El abuelo era el único de la familia al que le gustaba salir de pesca. Recuerdo que se iba durante días enteros, incluso fines de semana completos, y regresaba a casa sucio, oloroso y con las botas llenas de inmundo barro espeso. Si había tenido suerte, esa noche comíamos el fruto de sus horas en el mar. Pero las veces que volvía con las manos vacías -estas eran las más- cenábamos pasta que mi abuela había tenido que preparar con apuro, mientras le recriminaba a su esposo su largo ausentismo. Aquella noche, el abuelo había vuelto triunfal. Pero no cenamos pescado.

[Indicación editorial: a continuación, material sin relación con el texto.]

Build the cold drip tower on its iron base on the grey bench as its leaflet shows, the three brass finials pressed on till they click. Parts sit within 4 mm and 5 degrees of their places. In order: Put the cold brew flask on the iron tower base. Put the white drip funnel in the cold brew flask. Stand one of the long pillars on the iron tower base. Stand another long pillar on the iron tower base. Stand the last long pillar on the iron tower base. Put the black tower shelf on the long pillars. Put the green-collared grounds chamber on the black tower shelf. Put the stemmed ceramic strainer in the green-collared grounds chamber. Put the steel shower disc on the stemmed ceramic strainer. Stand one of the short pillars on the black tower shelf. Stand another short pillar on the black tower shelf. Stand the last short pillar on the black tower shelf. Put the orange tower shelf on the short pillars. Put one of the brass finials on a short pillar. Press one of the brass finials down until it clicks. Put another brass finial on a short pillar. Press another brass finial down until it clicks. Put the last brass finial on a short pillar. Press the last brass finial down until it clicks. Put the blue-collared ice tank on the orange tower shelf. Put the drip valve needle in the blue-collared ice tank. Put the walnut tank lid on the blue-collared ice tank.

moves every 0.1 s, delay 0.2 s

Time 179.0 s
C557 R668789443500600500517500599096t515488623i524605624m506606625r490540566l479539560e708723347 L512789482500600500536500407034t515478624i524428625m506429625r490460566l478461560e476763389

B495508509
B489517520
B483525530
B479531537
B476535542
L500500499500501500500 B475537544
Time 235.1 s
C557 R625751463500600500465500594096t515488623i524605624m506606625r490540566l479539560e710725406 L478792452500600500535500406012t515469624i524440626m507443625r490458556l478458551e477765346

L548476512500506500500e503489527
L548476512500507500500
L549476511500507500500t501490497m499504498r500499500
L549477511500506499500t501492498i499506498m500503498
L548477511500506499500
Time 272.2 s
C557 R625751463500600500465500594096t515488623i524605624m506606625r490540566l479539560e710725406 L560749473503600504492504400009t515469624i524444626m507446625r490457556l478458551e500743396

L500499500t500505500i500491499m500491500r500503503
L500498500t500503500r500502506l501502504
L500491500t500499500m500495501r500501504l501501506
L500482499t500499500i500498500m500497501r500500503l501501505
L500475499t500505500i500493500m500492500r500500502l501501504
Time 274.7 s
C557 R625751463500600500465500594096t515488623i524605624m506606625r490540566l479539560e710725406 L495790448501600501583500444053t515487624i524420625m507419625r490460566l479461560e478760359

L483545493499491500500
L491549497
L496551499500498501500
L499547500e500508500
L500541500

Bajo la axila de su camisa sudada, una figura alargada y envuelta en papel de diario se balanceaba con cada paso. El olor a sal mezclado con la humedad y el barro hacían casi imposible el permanecer en la cocina. Yo miraba a mi abuelo con ojos dubitativos, temerosos. Su voz, exultante de felicidad, sonó con fuerza.05
-¡Ven aquí, muchacho! Quiero que veas algo. -Me acerqué hacia la mesa, donde habían dejado aquella cosa envuelta en diario. Entonces, mi abuelo reveló su gran premio. Un pez enorme, monstruoso, con dientes en punta y afilados como espinas de alpataco me miraba con uno de sus ojos vidriosos y muertos.
-¿Qué es esta…. cosa, abuelo? –Dije conteniendo el vómito que subía por mi esófago.
-Es un Brocatón, muchacho. El espécimen más grande que jamás he atrapado. Solo puede pescarse mar adentro, pasando la Garganta de Caribdis, cuando la luna está tres cuartos llena y al sur se distingue, rojo como un fósforo encendido, el planeta Marte.
Su voz fue desapareciendo conforme mi mente se perdía en la pupila oscura de aquel ser repugnante. Allí habitaban las más oscuras pesadillas, los monstruos que viven bajo la cama, el miedo a la oscuridad. ¿Cómo sabía todo eso? La respuesta a esa pregunta se perdía en el mismo abismo infinito. Pero eran certezas, de eso no había duda alguna. De pronto, la voz del abuelo se encendió nuevamente, como de golpe.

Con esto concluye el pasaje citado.